VICE-PRESIDENT Emmerson Mnangagwa has denied accusations he played an active role in the Gukurahundi massacres, which reportedly claimed over 20 000 lives in Matabeleland and Midlands regions in the 1980s.

Speaking in a recent interview with United Kingdom-based magazine New States Man, Mnangagwa said reports linking him to the atrocities were being peddled by his political foes to soil his image.

Mnangagwa, who at the time was State Security minister, seemed to pass the buck to President Robert Mugabe, then Defence minister Sydney Sekeramayi and army commanders for the massacres, which were perpetrated by a North Korean-trained army unit, the Fifth Brigade.

“How do I become the enforcer during Gukurahundi? We had the President, the Minister of Defence, commander of the army and I was none of that.

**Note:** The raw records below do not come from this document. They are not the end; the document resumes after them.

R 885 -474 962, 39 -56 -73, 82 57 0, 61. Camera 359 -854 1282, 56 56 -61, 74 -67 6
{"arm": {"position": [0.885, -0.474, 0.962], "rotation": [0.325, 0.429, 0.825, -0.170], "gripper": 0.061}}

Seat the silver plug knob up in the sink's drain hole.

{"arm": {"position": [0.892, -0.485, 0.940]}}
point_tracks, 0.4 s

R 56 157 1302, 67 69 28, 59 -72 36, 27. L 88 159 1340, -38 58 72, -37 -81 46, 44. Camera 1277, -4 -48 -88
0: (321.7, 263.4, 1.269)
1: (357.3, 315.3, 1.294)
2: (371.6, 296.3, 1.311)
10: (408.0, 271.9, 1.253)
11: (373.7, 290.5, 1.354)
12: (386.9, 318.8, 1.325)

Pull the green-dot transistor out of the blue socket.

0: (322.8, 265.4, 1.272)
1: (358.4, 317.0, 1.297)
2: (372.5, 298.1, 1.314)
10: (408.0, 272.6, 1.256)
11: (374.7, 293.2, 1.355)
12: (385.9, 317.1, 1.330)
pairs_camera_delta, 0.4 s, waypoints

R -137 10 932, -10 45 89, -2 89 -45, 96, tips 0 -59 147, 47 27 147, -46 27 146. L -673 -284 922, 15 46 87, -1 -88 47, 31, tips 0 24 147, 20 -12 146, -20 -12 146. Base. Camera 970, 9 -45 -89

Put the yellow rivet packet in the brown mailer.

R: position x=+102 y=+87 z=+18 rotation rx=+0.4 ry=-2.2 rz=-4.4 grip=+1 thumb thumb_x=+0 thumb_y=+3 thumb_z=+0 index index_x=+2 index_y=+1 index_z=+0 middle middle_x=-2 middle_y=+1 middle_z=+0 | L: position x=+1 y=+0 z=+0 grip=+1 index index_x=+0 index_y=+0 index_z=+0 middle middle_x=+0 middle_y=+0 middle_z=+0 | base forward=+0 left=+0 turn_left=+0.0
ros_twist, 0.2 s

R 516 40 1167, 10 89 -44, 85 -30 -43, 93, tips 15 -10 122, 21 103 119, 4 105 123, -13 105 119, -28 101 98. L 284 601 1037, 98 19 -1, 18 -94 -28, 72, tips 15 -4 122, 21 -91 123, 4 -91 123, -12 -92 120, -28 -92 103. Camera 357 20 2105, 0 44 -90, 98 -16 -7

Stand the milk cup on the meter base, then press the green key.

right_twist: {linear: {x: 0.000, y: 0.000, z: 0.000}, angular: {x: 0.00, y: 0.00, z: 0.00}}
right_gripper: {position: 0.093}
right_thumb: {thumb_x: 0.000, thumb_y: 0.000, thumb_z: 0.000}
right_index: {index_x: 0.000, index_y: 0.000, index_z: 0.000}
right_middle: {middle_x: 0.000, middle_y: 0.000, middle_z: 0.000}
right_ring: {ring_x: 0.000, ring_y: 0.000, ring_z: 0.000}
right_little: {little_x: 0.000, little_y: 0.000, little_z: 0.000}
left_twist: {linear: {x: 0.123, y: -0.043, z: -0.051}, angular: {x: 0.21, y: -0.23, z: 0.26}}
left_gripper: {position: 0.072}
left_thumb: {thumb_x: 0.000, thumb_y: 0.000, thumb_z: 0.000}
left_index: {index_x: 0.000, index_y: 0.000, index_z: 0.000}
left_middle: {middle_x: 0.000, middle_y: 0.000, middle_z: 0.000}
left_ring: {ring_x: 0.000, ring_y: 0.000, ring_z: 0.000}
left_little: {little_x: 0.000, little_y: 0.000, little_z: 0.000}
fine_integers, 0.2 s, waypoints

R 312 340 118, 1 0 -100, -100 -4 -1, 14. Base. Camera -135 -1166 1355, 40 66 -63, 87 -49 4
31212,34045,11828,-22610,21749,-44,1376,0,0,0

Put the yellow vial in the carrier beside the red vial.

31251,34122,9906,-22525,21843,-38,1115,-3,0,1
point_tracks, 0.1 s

My own enemies attack me left and right and that is what you are buying,” he is quoted as having said.

The late General Solomon Mujuru was army commander, while current Airforce of Zimbabwe Commander, Perrance Shiri was Fifth Brigade commander.

Mnangagwa was the State Security minister then and is often regarded as the face of the massacres.

A recent book by former Education minister, David Coltart also reveals the extent of Mnangagwa’s involvement and alleged hate speech utterances.

In the interview, Mnangagwa also denied leading the Team Lacoste faction or harbouring ambitions to succeed Mugabe.

“I don’t see myself doing that … I was not serving to be President. I was serving my country,” he said.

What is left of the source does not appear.